García-Gallardo führte aus, es handele sich um „freiwillige“ Maßnahmen für die Schwangeren – Ärzte müssten jedoch diese Möglichkeit anbieten. Der Gesundheitsminister des Landes CyL, Alejandro Vázquez (PP), erklärte jedoch, eine solche Verpflichtung für die Ärzte würde nicht erteilt. Hatte García-Gallardo davon gesprochen, eine zusätzliche Untersuchung des Herzschlags anzubieten, damit die Schwangere die Möglichkeit habe, „ihr Kind anzuhören“, bevor sie „eine Entscheidung trifft“, so sagte der Gesundheitsminister, ein solche Angebot solle sich auf „spezifische Situationen“ beschränken, wenn „medizinische Kriterien“ dafür sprechen würden.

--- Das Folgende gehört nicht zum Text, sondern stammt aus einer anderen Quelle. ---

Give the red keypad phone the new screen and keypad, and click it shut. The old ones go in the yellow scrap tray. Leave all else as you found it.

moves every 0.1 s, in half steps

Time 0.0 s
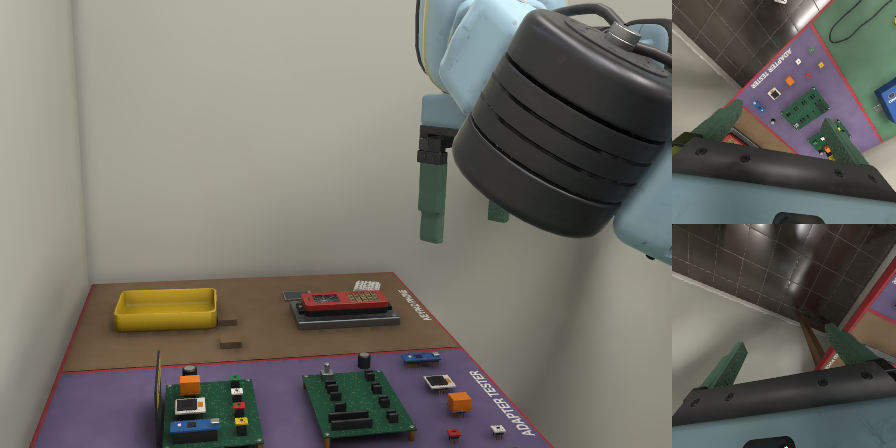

"Alle schwangeren Frauen in Spanien können ihre Schwangerschaft fortsetzen"
Am 15. Januar schaltete sich die aus einer Koalition zwischen der sozialistischen Partei PSOE und der kommunistischen Partei „Podemos“ bestehende spanische Regierung ein: Sie werde „alle Mechanismen nutzen, die ihr das Rechtssystem zur Verfügung stellt, um die Freiheit der Frauen und ihr Recht auf einen freiwilligen Schwangerschaftsabbruch unter den Bedingungen der geltenden Gesetzgebung zu verteidigen“. Die spanische Gesundheitsministerin Carolina Darias (PSOE) betonte „Die spanische Regierung „wird dafür sorgen, dass unter keinen Umständen, in keinem Teil des Staates und von keiner öffentlichen Verwaltung Maßnahmen ergriffen werden, die Grundrechte beeinträchtigen.“
Auch wenn sich CyL-Ministerpräsident Fernández Mañueco einen Eingriff der Zentralregierung in die Zuständigkeit des Landes verbat, scheint es, dass die PP-Zentrale darin eine Gelegenheit sah, sich von der „rechten“ „Vox“ zu distanzieren. PP-Chef Feijóo bekräftigte, es handele sich um einen „nicht existierenden Konflikt“ und erklärte: „Alle schwangeren Frauen in Spanien können ihre Schwangerschaft fortsetzen. Wir werden Frauen, die einen Schwangerschaftsabbruch vornehmen wollen, niemals zwingen, solange dieser Abbruch im Einklang mit der Gesetzgebung unseres Landes steht.“ Daraufhin sagte auch Ministerpräsident Fernández Mañueco: „Die Landesregierung, der ich vorstehe, hat nicht in Erwägung gezogen, schwangeren Frauen Zwangsmahnahmen anzubieten.“
Die Position der Kirche
Alles also nur ein politischer Sturm im Wasserglas? Dazu passt auch die Wendung der Ministerpräsidentin des Landes Madrid, Díaz Ayuso: Als García-Gallardo am 12. Januar die Maßnahmen zur Geburtenförderung angekündigt hatte, sprach sie von der Einführung eines „Pro-Life-Telefons“ für schwangere Frauen: „Schwangere haben das Recht, informiert zu werden, nicht allein zu sein oder von jemandem unter Druck gesetzt zu werden, begleitet zu werden und Beratung zu erhalten, wenn sie darum bitten oder sie benötigen.“ Drei Tage später sagte Ayuso dann: „Ich habe den Eindruck, dass der stellvertretende Ministerpräsident von CyL einen internen Konflikt innerhalb der Regierung mit Maßnahmen sucht, für die er gar keine Befugnisse hat.“ Dieser Konflikt sei „unnötig“ gewesen.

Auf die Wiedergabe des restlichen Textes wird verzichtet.